At the Installation Stage

  • Keep relative humidity below 70% at the work location — use portable dehumidifiers or temporary enclosures when necessary. Establish a defined clean zone with controlled access.

  • For heat shrink products, heat evenly from the center toward the ends and confirm good contact with the underlying surface.

  • Always shrink tubes from the bottom (screen end) upwards to chase the air out.

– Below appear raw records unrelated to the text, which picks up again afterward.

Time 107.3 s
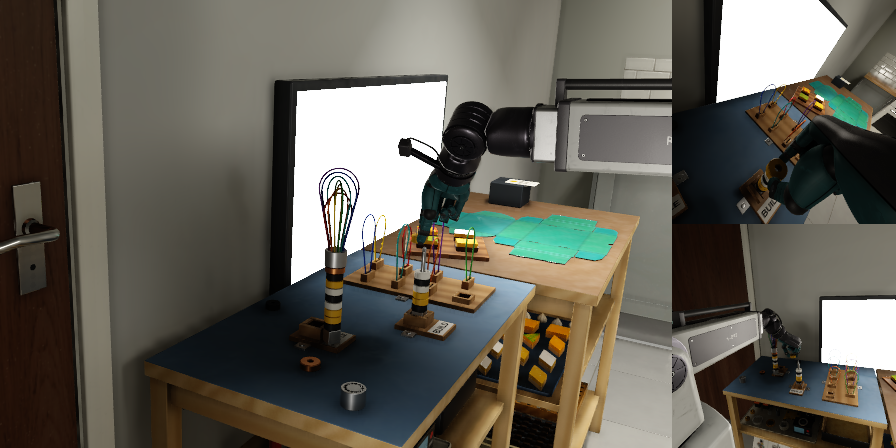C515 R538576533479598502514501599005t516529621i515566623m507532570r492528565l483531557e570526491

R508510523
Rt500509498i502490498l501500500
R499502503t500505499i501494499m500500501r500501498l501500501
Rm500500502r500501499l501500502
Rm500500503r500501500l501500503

  • Certified installers reduce defect rates by 60–80% compared to uncertified personnel. Use certified jointers for all MV accessory installations

  • Perform post-installation partial discharge testing before energisation

? Practical Take — The Dual-Control Strategy

The most effective reliability programs I've seen treat MV cable accessory failure prevention as a dual-control problem: material quality control (supplier side) and installation quality control (site side). Investing heavily in one while ignoring the other doesn't get you to the reliability you need. A premium-quality accessory installed carelessly in high humidity will fail. A carefully installed accessory made from under-crosslinked material will fail more slowly — but it will still fail. Both controls must be active simultaneously.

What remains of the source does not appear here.